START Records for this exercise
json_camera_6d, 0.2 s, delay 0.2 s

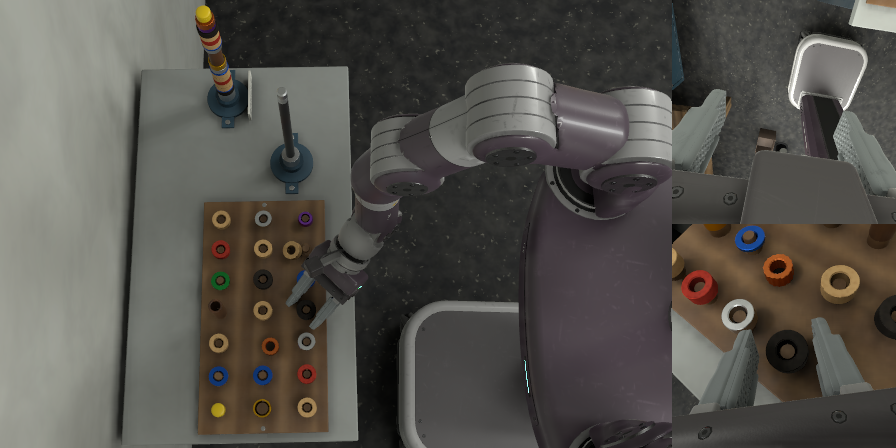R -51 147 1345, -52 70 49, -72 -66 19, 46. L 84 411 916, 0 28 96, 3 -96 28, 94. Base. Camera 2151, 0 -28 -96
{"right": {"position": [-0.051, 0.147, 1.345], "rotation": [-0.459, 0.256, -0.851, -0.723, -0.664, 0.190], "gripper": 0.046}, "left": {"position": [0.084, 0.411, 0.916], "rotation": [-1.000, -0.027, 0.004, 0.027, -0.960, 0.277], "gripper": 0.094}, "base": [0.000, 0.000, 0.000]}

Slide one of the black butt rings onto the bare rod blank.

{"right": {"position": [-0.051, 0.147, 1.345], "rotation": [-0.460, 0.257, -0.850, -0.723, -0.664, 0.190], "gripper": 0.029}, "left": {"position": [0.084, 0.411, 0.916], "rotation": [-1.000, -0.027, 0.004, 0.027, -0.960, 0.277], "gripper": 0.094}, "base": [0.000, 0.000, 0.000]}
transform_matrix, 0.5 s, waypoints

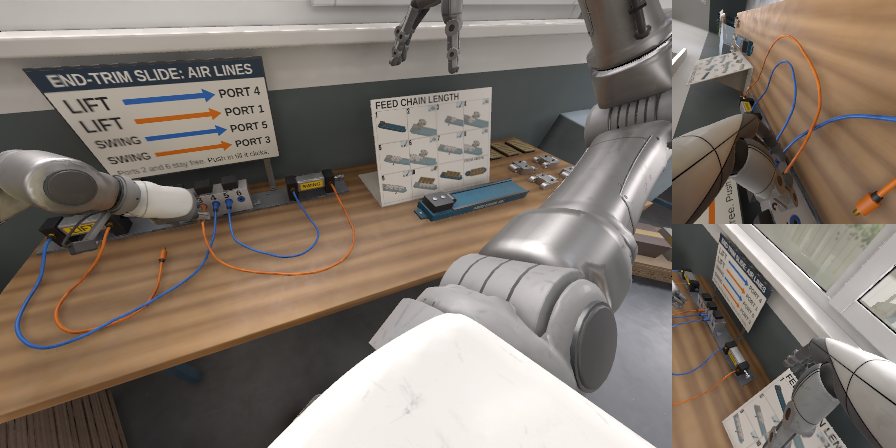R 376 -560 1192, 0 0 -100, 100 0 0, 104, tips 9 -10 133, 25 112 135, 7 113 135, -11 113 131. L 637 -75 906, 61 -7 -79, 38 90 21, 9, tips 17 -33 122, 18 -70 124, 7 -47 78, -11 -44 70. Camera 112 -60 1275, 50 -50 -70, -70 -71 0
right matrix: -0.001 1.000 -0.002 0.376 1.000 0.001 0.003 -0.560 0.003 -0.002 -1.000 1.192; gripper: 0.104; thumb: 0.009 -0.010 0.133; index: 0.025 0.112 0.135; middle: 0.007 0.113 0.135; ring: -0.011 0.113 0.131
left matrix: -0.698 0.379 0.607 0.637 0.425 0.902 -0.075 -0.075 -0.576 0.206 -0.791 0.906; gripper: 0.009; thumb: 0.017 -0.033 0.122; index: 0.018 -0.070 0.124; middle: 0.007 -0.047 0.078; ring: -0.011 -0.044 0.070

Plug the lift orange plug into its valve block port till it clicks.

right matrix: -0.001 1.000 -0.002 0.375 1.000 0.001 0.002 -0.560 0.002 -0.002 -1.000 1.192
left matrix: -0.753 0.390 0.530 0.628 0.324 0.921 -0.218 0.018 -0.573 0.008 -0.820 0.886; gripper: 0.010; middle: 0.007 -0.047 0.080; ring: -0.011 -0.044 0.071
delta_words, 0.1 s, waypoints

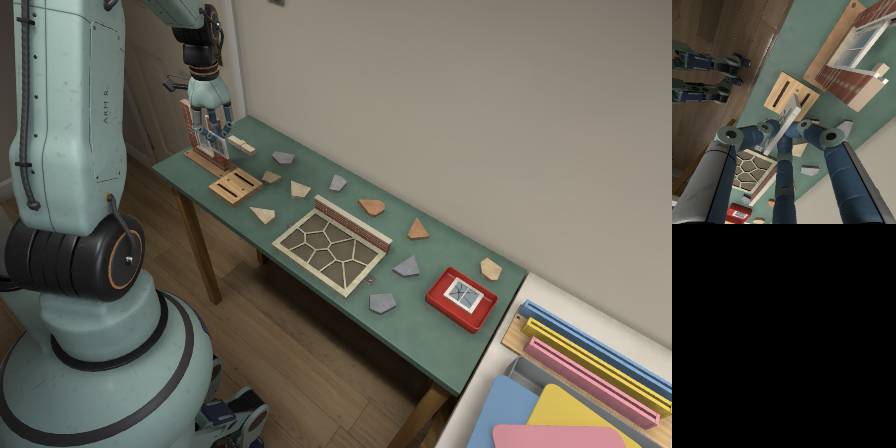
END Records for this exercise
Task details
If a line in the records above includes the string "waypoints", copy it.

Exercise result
transform_matrix, 0.5 s, waypoints
delta_words, 0.1 s, waypoints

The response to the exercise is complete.